En temps normal, le service des évacuations sanitaires passe par les vols commerciaux d’Air Austral pour envoyer des patients à La Réunion. Avec la fermeture du trafic aérien le 20 mars, toute l’organisation se voit complètement chamboulée. Devant bricoler en fonction de la disponibilité des vols mis en place dans le cadre du pont aérien, l’ARS de Mayotte réfléchit à une solution de repli pour maintenir ce dispositif dans le but de conserver la capacité d’hospitalisation du territoire. C’est alors qu’Amelia approche la structure pour proposer une offre de service de transport sanitaire, à un prix défiant toute concurrence. “On a pris attache avec le centre de ressources national en appui aux ARS ultramarines pour monter le dossier et passer un marché à bon de commande temporaire grâce à une certaine souplesse permise en période de crise sanitaire”, souligne Stéphanie Frechet, secrétaire générale de l’ARS. Le temps de formaliser le contrat et voilà qu’un avion Embraer 145 de la flotte d’Amelia, équipé de deux civières homologuées, débarque à Mayotte le 24 mai dernier. Coût de l’opération pour une collaboration de trois mois : 1.4 million d’euros, comprenant les frais de mise en place, les frais fixes (équipage, maintenance, hangar) et les frais variables qui correspondent à cinq rotations par semaine. Une dépense importante qui rentre dans les 23 millions d’euros de budget du fonds d’intervention régional de l’ARS pour l’année 2020. Étant aussi donneur d’ordre, l’établissement peut mobiliser l’appareil pour d’autres missions, comme pour récupérer des blouses lavables pour les professionnels de santé commandées à Madagascar.
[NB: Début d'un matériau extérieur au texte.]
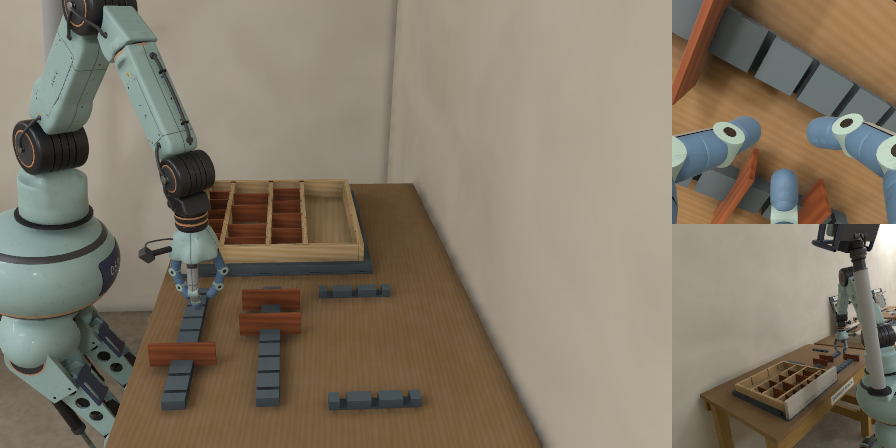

Et visiblement, l’ARS ne compte pas rompre ce dispositif. Au contraire, elle veut lancer un appel d’offres en bonne et due forme, ouvert à la concurrence, dans le but de pérenniser ce moyen de transport. “Cette demande a été formulée au ministère de la Santé, on attend sa réponse”, confie Stéphanie Frechet, qui ne comprend pas qu’un tel outil ne soit pas encore opérationnel sur le territoire. “C’est de l’offre de soins de base d’avoir un avion sanitaire positionné à Mayotte. Je vois mal les arguments qui pourraient justifier un refus de Paris.” Prochaine étape en attendant l’aval : calibrer et ajuster l’offre en fonction des données engrangées au cours de ces dernières semaines pour savoir s’il est préférable de se doter d’un si gros appareil, “sachant qu’il est peut-être surdimensionné”, ou privilégier deux petits, “comme l’a fait la Guyane”.

Autre bonne nouvelle, la demande formulée auprès du ministère de la Santé concerne également l’hélicoptère, dont le montant du marché passé pendant la crise sanitaire s’élève à 440.000 euros.